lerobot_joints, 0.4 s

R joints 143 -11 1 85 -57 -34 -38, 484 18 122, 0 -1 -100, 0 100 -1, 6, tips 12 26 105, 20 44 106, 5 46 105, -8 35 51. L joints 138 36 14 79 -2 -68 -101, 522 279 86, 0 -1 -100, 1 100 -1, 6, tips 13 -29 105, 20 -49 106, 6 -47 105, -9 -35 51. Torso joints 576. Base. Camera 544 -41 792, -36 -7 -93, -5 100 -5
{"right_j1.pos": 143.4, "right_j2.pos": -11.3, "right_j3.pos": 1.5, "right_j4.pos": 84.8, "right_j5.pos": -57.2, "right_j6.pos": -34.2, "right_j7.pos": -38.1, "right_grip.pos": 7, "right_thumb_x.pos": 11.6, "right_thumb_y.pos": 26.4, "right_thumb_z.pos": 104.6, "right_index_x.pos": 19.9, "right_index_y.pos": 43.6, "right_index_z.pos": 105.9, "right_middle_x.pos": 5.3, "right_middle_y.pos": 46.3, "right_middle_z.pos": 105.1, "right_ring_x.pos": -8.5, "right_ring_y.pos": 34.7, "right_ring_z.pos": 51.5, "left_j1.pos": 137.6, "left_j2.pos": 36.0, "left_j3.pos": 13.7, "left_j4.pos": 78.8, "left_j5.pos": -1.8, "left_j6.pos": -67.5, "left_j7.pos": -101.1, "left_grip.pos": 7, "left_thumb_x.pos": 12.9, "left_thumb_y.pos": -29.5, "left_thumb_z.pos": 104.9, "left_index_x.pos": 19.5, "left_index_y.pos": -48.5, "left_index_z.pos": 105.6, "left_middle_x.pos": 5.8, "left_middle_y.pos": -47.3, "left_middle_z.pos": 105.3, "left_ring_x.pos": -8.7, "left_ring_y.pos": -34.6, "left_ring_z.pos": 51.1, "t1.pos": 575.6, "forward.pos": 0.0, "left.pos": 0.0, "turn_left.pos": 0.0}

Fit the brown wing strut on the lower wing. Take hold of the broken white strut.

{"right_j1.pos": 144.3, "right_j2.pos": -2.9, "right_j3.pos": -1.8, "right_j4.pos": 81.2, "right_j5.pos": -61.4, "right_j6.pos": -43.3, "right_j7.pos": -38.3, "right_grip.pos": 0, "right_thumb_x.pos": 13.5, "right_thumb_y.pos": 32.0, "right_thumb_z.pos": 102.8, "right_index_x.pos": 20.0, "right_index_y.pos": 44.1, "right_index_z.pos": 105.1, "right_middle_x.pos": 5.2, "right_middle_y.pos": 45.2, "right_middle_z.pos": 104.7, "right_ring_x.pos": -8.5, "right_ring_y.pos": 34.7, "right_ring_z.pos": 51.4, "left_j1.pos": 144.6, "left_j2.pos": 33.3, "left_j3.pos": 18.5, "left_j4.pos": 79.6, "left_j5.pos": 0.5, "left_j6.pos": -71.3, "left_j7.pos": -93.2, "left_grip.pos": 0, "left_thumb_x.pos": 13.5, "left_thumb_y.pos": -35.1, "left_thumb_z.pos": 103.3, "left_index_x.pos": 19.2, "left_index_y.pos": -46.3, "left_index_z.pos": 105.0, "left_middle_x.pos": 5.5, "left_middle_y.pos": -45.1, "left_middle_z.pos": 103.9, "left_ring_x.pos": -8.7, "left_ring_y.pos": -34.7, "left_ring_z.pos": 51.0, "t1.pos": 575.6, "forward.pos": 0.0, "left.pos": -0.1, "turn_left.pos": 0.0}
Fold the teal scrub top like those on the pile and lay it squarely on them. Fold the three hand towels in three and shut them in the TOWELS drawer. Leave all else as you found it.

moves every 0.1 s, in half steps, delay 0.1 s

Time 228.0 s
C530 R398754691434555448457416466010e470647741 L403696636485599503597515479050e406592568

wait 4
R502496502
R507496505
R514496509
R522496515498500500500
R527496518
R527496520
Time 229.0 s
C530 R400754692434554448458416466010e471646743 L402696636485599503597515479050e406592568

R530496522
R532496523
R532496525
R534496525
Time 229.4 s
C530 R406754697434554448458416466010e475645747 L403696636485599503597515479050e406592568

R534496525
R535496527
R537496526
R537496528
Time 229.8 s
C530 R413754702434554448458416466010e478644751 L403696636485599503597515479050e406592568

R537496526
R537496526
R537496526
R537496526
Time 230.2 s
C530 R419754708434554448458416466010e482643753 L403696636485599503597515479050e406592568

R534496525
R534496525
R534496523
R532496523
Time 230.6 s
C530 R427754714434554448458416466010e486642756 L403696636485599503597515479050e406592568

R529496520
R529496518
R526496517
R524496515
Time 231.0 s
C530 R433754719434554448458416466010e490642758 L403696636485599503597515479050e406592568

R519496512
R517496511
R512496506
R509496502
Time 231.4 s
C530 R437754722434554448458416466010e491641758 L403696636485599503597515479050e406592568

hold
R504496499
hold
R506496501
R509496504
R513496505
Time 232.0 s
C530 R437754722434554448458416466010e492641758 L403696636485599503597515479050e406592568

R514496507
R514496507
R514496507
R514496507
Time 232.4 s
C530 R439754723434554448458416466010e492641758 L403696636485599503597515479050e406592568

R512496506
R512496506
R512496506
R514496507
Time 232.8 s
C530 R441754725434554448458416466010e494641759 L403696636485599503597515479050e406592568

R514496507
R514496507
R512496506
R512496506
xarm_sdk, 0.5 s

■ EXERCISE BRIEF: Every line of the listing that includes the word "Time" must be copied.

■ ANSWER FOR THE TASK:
Time 228.0 s
Time 229.0 s
Time 229.4 s
Time 229.8 s
Time 230.2 s
Time 230.6 s
Time 231.0 s
Time 231.4 s
Time 232.0 s
Time 232.4 s
Time 232.8 s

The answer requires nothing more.